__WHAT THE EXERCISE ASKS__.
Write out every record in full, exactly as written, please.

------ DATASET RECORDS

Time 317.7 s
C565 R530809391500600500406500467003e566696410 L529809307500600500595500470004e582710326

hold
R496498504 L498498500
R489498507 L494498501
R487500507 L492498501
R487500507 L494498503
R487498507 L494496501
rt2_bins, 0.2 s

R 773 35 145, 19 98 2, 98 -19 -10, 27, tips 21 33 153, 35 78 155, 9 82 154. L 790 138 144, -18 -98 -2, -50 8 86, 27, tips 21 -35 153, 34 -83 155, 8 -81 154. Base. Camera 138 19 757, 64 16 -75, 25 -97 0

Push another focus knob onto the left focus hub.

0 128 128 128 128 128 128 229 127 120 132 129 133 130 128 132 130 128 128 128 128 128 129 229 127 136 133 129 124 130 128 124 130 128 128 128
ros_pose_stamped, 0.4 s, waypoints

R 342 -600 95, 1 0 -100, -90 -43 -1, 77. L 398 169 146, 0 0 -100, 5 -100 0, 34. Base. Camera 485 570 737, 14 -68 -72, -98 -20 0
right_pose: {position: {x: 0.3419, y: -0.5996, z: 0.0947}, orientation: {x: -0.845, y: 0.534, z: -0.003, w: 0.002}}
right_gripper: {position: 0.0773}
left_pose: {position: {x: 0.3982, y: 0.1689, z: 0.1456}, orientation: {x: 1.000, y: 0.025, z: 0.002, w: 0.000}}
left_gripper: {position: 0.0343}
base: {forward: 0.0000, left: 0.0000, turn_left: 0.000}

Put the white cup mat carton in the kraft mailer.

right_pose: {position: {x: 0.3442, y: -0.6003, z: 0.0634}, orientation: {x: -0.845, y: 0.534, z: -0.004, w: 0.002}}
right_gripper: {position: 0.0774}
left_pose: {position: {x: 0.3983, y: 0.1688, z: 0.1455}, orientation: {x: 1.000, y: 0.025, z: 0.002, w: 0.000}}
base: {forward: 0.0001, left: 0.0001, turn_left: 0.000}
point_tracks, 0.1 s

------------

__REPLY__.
Time 317.7 s
C565 R530809391500600500406500467003e566696410 L529809307500600500595500470004e582710326

hold
R496498504 L498498500
R489498507 L494498501
R487500507 L492498501
R487500507 L494498503
R487498507 L494496501
rt2_bins, 0.2 s

R 773 35 145, 19 98 2, 98 -19 -10, 27, tips 21 33 153, 35 78 155, 9 82 154. L 790 138 144, -18 -98 -2, -50 8 86, 27, tips 21 -35 153, 34 -83 155, 8 -81 154. Base. Camera 138 19 757, 64 16 -75, 25 -97 0

Push another focus knob onto the left focus hub.

0 128 128 128 128 128 128 229 127 120 132 129 133 130 128 132 130 128 128 128 128 128 129 229 127 136 133 129 124 130 128 124 130 128 128 128
ros_pose_stamped, 0.4 s, waypoints

R 342 -600 95, 1 0 -100, -90 -43 -1, 77. L 398 169 146, 0 0 -100, 5 -100 0, 34. Base. Camera 485 570 737, 14 -68 -72, -98 -20 0
right_pose: {position: {x: 0.3419, y: -0.5996, z: 0.0947}, orientation: {x: -0.845, y: 0.534, z: -0.003, w: 0.002}}
right_gripper: {position: 0.0773}
left_pose: {position: {x: 0.3982, y: 0.1689, z: 0.1456}, orientation: {x: 1.000, y: 0.025, z: 0.002, w: 0.000}}
left_gripper: {position: 0.0343}
base: {forward: 0.0000, left: 0.0000, turn_left: 0.000}

Put the white cup mat carton in the kraft mailer.

right_pose: {position: {x: 0.3442, y: -0.6003, z: 0.0634}, orientation: {x: -0.845, y: 0.534, z: -0.004, w: 0.002}}
right_gripper: {position: 0.0774}
left_pose: {position: {x: 0.3983, y: 0.1688, z: 0.1455}, orientation: {x: 1.000, y: 0.025, z: 0.002, w: 0.000}}
base: {forward: 0.0001, left: 0.0001, turn_left: 0.000}
point_tracks, 0.1 s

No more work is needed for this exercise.